Discourse Comprehension and Question Answering
December, 2001 - April, 2002 (Team of 3)
Supervisors: Dr. Amitabha Mukerjee, Professor, Computer Science and Engineering and Dr. A M Raina, Associate Professor, Humanities Department, IIT Kanpur
This was a major part of the course of CS665: Artificial Intelligence and in this, we designed and implemented a complete system to understand a discourse and then answer questions based on it. The front end was an HPSG parser, whose parsed output was converted into a first order predicate structure using certain heuristics. The noun entities in the discourse were then identified and a structure was built by modeling the relations between the entities as a relational model, following which extensive spatial analysis was applied to this representation. An apriori knowledge base was maintained containing axiomatic facts and certain rules of inference. This was used in adding to the discourse structure and making inferences. These were then used in answering questions of a limited type that were input in natural language format. This work was published in ICUKL 2002.

A GWBASIC IDE written in Java
October-November, 2001 (Team of 3)
Supervisor:  Dr. R K Ghosh, Professor, Computer Science and Engineering, IIT Kanpur
This was in partial fulfillment of CS210: Data Structures and Algorithms. We designed and implemented an interpreter for a large subset of the GWBASIC language. Besides, we also implemented a front end editor which was linked to the interpreter and had features such as syntax highlighting.
Our project was declared the Best Project of our batch and was awarded the highest grade.
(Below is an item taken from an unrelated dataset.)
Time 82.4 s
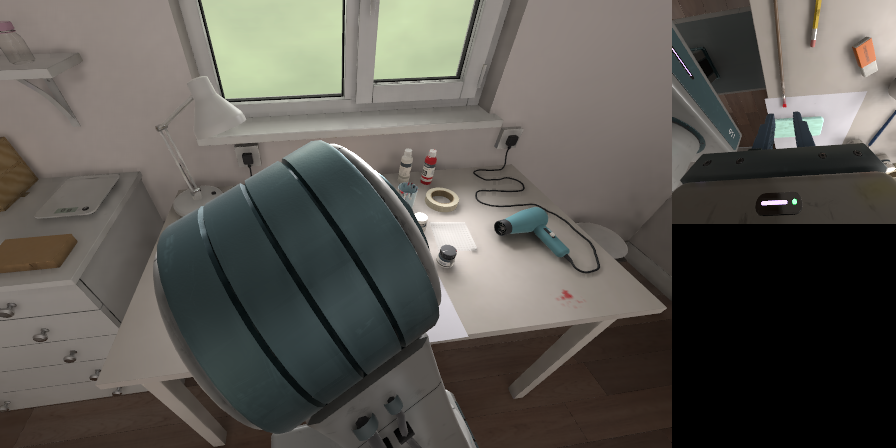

Development of an information system to handle general information about employees
June - July, 2001 (Single)
Supervisor: Mr. K. K. Ghosh, General Manager, TTL, Tata Engineering, Jamshedpur
The task was to set up a central server on the network that would maintain information of all employees and provide a web interface to make updates in this information base. Java Servlets on a Tomcat Server, Oracle database, JDBC, SQL and HTML were the primary technologies used.

 

Other Major Programming Assignments

Design and Implementation of a Railway Reservation System using RPC
November, 2002
Supervisor: Dr. Dheeraj Sanghi, Professor, Computer Science and Engineering, IIT Kanpur
This was done as a programming assignment in the course CS425: Computer Networks.

Implementation of a Binary Calculator program
October, 2002 (Single)
Supervisor: Dr. S. K. Aggarwal, Professor, Computer Science and Engineering, IIT Kanpur
As an assignment in the course CS355: Programming Tools and Techniques, the objective was to mimic the behaviour of the standard binary calculator program on Linux, particularily for the important constructs.